Campbell Kirsteen J, O'Shea John M, Perkins Neil D
School of Life Sciences, Division of Gene Regulation and Expression, MSI/WTB, Complex, Dow Street, University of Dundee, Dundee, DD1 5EH, Scotland, UK.
BMC Cancer. 2006 Apr 21;6:101. doi: 10.1186/1471-2407-6-101.

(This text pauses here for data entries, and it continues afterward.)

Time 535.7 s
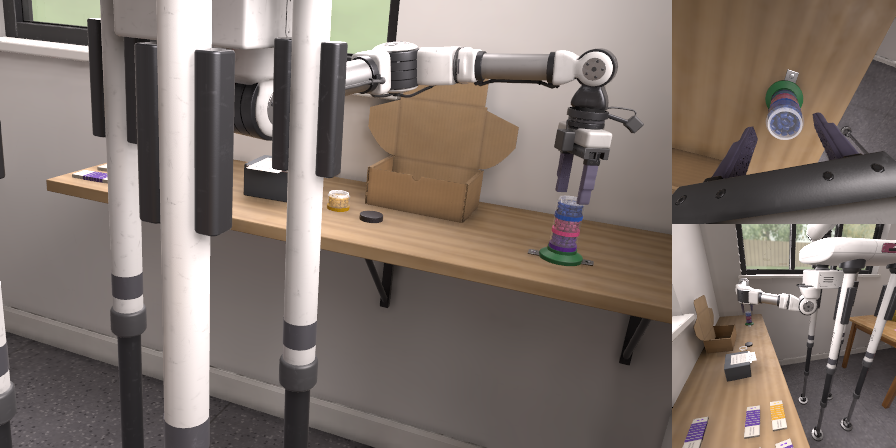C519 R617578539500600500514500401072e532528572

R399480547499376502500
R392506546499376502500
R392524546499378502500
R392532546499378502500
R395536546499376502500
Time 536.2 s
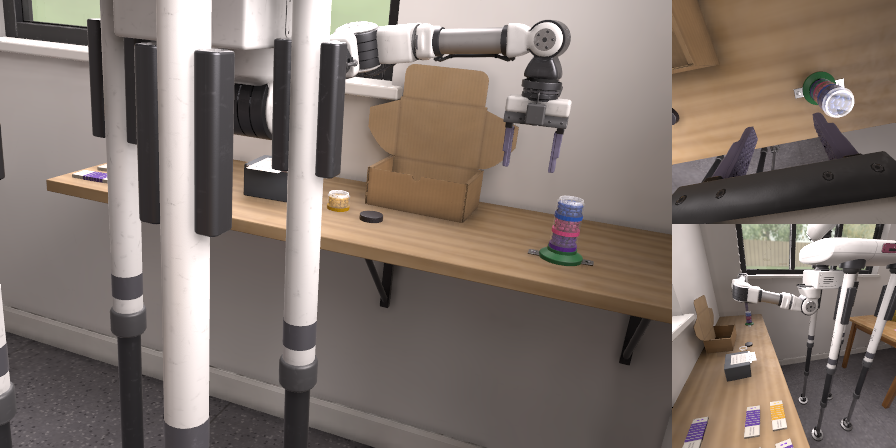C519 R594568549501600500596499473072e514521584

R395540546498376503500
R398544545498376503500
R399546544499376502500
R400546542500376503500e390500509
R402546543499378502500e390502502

While many common chemotherapeutic drugs and other inducers of DNA-damage result in both NF-kappaB nuclear translocation and DNA-binding, we have previously observed that, depending on the precise stimulus, there is great diversity of the function of NF-kappaB. In particular, we found that treatment of U-2 OS osteosarcoma cells with the anthracycine daunorubicin or with ultraviolet (UV-C) light resulted in a form of NF-kappaB that repressed rather than induced NF-kappaB reporter plasmids and the expression of specific anti-apoptotic genes. Anthracyclines such as daunorubicin can induce DNA-damage though inhibiting topoisomerase II, intercalating with DNA and undergoing redox cycling to produce oxygen free radicals. In this study we have investigated other anthracyclines, doxorubicin and aclarubicin, as well as the anthracenedione mitoxantrone together with the topoisomerase II inhibitor ICRF-193, which all possess differing characteristics, to determine which of these features is specifically required to induce both NF-kappaB DNA-binding and transcriptional repression in U-2 OS cells.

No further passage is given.